Municipal services

DC public works grilled for slow municipal services

District residents criticize the agency responsible for collecting trash, cleaning leaves and towing abandoned vehicles for its management and claims of slow service.

Why is this important: Residents rely on the Department of Public Works for basic municipal services, including garbage collection, snow removal and parking.

  • Climate change initiatives such as composting and waste reduction also fall under the agency, which is tasked with achieving the city’s goal of diverting 80% of waste from landfills and incinerators by 2032.
  • But the crucial agency is currently without a permanent head. In early January, Mayor Muriel Bowser drawn consideration of its director candidate, Christine Davis, after criticism from board member Mary Cheh, who heads the committee that oversees the agency. Cheh has called for a nationwide search for a new manager.
  • Current acting director Michael Carter defended the agency at an annual oversight hearing yesterday while acknowledging some shortcomings. He said DPW had 290 vacancies.

Driving the news: Cheh convened the hearing, where residents shared their frustrations over 311 missed requests and long waits to eliminate illegal landfills. Cheh called for new “visionary leadership”.

  • “It’s like a sleepy little operation from the last century,” she told the hearing. “It’s not enough anymore.

What they say“When I drive in Ward 7, it’s dirty,” testified resident Christine Phillips, saying the agency was neglecting street cleaning, even at major intersections. “It shouldn’t take four months to pull a mattress off a sidewalk.”

Carter said crews are seeing 98% and 99% completion of recycling and garbage collection from homes, respectively.

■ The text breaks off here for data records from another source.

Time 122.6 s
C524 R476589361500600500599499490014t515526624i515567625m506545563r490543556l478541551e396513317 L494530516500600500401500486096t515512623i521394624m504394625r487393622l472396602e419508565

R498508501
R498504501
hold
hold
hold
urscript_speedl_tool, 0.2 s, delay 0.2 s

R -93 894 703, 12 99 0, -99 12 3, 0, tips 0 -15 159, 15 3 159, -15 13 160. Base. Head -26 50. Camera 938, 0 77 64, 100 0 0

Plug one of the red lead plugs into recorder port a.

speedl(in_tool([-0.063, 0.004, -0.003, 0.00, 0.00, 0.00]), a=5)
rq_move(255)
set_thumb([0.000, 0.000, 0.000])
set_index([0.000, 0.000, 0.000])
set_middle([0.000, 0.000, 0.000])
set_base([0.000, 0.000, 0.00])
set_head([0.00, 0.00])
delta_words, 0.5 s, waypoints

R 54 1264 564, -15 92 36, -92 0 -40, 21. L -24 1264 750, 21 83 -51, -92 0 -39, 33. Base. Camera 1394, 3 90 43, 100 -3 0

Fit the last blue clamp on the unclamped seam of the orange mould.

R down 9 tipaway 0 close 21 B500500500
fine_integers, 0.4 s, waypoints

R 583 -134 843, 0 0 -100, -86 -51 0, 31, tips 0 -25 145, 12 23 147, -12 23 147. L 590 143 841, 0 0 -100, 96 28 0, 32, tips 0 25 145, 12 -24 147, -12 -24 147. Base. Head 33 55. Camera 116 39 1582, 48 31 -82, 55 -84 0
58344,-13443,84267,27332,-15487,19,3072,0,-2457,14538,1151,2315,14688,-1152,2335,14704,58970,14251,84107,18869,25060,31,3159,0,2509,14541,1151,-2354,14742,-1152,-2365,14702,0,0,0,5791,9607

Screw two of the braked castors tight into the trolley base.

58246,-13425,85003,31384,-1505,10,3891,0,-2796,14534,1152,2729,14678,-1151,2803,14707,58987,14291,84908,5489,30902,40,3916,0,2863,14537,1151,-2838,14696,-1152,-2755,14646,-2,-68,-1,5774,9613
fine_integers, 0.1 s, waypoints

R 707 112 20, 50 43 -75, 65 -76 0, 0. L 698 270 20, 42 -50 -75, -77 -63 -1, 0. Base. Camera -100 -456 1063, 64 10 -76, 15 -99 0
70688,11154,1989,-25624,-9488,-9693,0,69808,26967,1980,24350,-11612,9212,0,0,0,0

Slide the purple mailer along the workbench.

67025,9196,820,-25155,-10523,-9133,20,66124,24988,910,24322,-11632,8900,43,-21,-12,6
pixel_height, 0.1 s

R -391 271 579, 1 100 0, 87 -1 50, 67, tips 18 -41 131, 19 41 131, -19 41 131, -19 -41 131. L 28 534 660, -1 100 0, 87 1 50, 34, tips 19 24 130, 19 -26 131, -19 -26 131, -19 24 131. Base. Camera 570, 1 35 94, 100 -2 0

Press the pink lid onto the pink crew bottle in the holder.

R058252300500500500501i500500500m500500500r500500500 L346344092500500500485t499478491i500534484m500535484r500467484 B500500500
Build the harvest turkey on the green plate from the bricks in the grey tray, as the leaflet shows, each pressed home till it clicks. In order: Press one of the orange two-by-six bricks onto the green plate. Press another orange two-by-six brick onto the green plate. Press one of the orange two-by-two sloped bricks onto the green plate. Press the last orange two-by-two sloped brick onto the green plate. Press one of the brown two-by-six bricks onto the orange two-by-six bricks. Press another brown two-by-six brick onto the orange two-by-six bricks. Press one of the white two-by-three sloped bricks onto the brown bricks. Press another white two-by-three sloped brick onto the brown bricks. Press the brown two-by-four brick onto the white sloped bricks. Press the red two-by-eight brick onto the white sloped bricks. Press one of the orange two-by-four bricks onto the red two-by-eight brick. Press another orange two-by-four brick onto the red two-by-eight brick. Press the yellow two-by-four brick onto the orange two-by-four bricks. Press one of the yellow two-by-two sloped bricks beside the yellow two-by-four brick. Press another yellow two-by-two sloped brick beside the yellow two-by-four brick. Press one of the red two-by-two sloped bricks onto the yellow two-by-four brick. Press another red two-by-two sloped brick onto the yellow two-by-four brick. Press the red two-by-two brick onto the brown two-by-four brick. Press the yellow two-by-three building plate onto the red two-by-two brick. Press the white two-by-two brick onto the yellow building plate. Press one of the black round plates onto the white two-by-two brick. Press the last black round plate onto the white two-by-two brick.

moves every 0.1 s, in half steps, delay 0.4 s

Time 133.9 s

  • He added that DPW is digitizing more internal systems, such as smartphone tools for abandoned vehicle investigators. He said a new platform allows the department to “monitor and observe waste routes in real time.”

Rollback: Last December, the agency told lawmakers it only had four staff members to start vehicles with unpaid tickets, even though there is a backlog of more than 630,000 vehicles eligible for a start.

  • At yesterday’s hearing, Carter said 39 boots were missing, after they were placed on cars that together owed $129,000 in tickets.
  • Council member Christina Henderson wondered why the police weren’t looking for a potential boot thief. “Everyone is talking about this person. This myth, this legend,” she said.